The foregoing description of the preferred embodiments of the present application is not intended to limit the invention to the particular embodiments of the present application, but to limit the scope of the invention to the particular embodiments of the present application.

Claims

1. A method of image processing, the method comprising:

determining the size of a first image to be processed, determining the number of thread blocks corresponding to a plurality of dimensions respectively according to the size of the first image and preset thread distribution information of the thread blocks, and determining the number of thread blocks to be processed according to the number of thread blocks corresponding to the plurality of dimensions respectively, wherein the size of the first image comprises the length, the width and the channel number of the first image, the preset thread distribution information comprises the number of threads of the thread blocks in the plurality of dimensions, and the plurality of dimensions comprise an x dimension, a y dimension and a z dimension;

determining the number of thread blocks which can be processed by a single SM one-time task of the GPU according to the number of threads in the thread blocks and the number of threads which can be processed by a single SM one-time period of the preset GPU;

2. The method according to claim 1, wherein determining thread distribution information to be used for a thread block according to the SM total use efficiency comprises:

3. The method according to claim 2, wherein the thread block is a multidimensional thread block, the thread distribution information includes a number of threads corresponding to each dimension, and the performing numerical adjustment on the preset thread distribution information according to a preset adjustment rule includes:

4. The method of claim 3, wherein the performing numerical adjustment on the preset thread distribution information based on the adjusted thread number corresponding to the dimension to be adjusted includes:

5. The method according to claim 1, wherein after performing image processing on the first image based on the thread distribution information to be used, further comprising:

6. The method according to any one of claims 1-5, wherein the image processing is image convolution processing.

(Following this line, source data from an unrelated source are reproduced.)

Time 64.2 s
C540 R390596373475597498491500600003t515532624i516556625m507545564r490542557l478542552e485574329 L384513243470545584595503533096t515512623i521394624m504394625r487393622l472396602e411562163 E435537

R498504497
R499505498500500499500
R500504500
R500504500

7. An apparatus for image processing, the apparatus comprising:

the device comprises a determining module, a processing module and a processing module, wherein the determining module is used for determining the size of a first image to be processed, determining the number of thread blocks corresponding to a plurality of dimensions respectively according to the size of the first image and preset thread distribution information of the thread blocks, and determining the number of the thread blocks to be processed according to the number of the thread blocks corresponding to the plurality of dimensions respectively, wherein the size of the first image comprises the length, the width and the channel number of the first image, the preset thread distribution information comprises the thread number of the thread blocks in the plurality of dimensions, and the plurality of dimensions comprise an x dimension, a y dimension and a z dimension;

8. The apparatus of claim 7, wherein the means for determining is configured to:

9. The apparatus of claim 8, wherein the thread blocks are multidimensional thread blocks, the thread distribution information includes a number of threads corresponding to each dimension, and the determining module is configured to:

10. The apparatus of claim 9, wherein the determining module is configured to:

11. The apparatus of claim 7, wherein the execution module is further to:

12. The apparatus according to any one of claims 7-11, wherein the image processing is an image convolution processing.